分野別では自然環境の保護・保全応募案件が116件から135件へ、「花と緑」案件も90件から105件へと、どちらも16%増加しましたが、コロナ禍で日々の市民生活に潤いをもたらす自然の恩恵、重要性を再認識したのではないかと推測されます。なお、本年3月14日に開催された最終審査会では、応募369件のうち252件が助成対象となり、「活動助成」を除くすべての案件で2020年度に比べて大幅に向上したことも特記したいと思います。

【NPO基盤強化助成】
周知のように、本財団は助成先団体の自立化事業とその活動・成果の広域な波及・伝播を支援するために15年前に自立事業助成枠と広域連携促進事業助成枠を設けました。その応募案件を精査した結果、前者では目標達成へのロードマップやその特徴、さらに自立後の活動の成果目標の設定・把握が不十分であった案件が多々あったことと、後者では広域的に連携するということだけを前面に出して、その結果どのような相乗効果を含めた成果が期待できるのかという点では把握が不十分であったことが判明しました。また、両者の採択案件の具体的成果も期待ほどではありませんでした。そこで1団体当たりの助成額(現在は上限400万円)を増額した「NPO基盤強化助成」枠を新たに導入して、全国各地域で環境保全活動に従事する市民団体の組織的強化と事業活動の連携強化を通じた自立化を支援してきました。具体的には従来の事業助成に加えて、専従職員の人件費や事務所家賃の助成という我が国では画期的な市民団体支援であり、市民団体の長年の要請・期待に真摯に応えてきました。

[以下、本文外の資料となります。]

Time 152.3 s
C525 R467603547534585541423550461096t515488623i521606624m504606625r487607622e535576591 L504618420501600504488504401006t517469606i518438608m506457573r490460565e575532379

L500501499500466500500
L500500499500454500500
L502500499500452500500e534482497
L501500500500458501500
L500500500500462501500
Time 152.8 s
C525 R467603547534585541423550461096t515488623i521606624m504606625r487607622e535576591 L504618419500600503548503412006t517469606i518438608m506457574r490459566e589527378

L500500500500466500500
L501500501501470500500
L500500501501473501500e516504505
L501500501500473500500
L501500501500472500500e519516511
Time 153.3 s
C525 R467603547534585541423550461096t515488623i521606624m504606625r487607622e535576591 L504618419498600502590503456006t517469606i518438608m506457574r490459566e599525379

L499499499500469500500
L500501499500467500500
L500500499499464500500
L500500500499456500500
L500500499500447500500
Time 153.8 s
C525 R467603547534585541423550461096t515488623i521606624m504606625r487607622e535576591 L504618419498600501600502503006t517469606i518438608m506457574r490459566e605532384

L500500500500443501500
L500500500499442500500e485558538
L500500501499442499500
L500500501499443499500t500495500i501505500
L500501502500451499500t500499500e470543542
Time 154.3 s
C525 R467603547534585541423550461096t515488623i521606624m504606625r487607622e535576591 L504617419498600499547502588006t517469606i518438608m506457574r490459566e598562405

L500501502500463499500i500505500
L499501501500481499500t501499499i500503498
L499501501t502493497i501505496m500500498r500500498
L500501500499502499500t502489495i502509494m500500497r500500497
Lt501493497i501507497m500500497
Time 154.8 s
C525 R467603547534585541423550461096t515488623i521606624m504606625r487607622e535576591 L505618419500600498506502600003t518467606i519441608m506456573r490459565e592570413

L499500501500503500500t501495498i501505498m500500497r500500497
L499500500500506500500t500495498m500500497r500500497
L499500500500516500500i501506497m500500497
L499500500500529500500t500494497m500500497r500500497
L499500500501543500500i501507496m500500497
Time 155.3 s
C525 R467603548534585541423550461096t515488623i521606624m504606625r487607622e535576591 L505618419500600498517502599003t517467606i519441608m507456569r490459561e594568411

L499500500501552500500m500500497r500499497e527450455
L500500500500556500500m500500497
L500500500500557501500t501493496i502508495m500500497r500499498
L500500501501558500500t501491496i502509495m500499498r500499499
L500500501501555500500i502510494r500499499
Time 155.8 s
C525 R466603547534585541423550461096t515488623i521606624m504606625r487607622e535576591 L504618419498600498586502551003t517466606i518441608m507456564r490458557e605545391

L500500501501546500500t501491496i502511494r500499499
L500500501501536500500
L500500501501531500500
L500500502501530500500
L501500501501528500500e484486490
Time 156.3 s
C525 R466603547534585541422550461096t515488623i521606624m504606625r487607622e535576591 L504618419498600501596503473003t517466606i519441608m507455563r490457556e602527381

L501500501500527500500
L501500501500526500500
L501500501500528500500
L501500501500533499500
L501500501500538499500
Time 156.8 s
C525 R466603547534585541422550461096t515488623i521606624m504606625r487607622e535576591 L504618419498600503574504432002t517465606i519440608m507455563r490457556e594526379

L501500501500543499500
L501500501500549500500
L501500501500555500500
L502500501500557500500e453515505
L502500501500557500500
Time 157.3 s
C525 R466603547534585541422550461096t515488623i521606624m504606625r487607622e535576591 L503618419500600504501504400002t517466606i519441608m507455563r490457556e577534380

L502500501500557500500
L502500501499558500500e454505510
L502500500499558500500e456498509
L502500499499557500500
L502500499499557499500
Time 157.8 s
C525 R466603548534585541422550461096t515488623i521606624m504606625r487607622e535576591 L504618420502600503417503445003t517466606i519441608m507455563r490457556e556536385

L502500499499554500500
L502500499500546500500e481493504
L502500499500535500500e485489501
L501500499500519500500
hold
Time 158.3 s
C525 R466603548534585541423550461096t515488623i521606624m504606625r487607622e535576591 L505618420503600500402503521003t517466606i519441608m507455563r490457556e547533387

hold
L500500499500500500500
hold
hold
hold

本財団の積極的なコロナ禍対応策の導入もあって、今回の2021年度応募では昨年度の14から24件へと飛躍的な増加が見られました。1 件当たりの助成金額が大きいだけに、審査が厳しいという印象が応募者の間で通説となっていた中での応募件数の増大であり、本枠の創設が市民団体の要望に応えているという実感を新たにしました。最終審査会では、専門審査会から推薦された8件が、いずれも地域・市民への還元効果、計画の実行性、団体の基盤強化、申請分野での優先度という審査基準に叶った案件でしたが、申請団体によるプレゼンと率直な質疑応答に基づき慎重に審議した結果、一部条件付きながら6 件の採択を本財団の理事会へ推薦しました。特に、案件の企画段階から予定される実施段階に至るまで、地域の大学・研究機関、民間企業、行政、さらに同種分野で活躍している当該地域外の民間団体等との連携の下で各種環境保全活動を推進しようという進取的かつ意欲溢れる案件であるだけに、その成果を期待しています。

【2022年度にむけて】
今年度も、例年と同様に全国各地から応募がありましたが、これはセブン-イレブン店舗が全国各地にあるということだけでなく、27 年間に及ぶ助成実績を通じて、本財団の知名度も高まってきたからと考えます。2022年度も4種の助成案件(花と緑、清掃、活動、NPO基盤強化)の募集を予定していますが、運営上の効率化、透明化はもちろんのこと、活動地域における具体的な還元成果目標の設定とそれに向けた各主体を巻き込んだ仕組みの強化を通じて、コロナ禍後の社会に共通する全市民に開かれた地域的社会基盤である自助・共助・公助の拡充・連携・相乗効果に資する各種モデル化とデジタル・ロードマップの提案を含めて、応募団体の一層の広がりと努力を期待して止みません。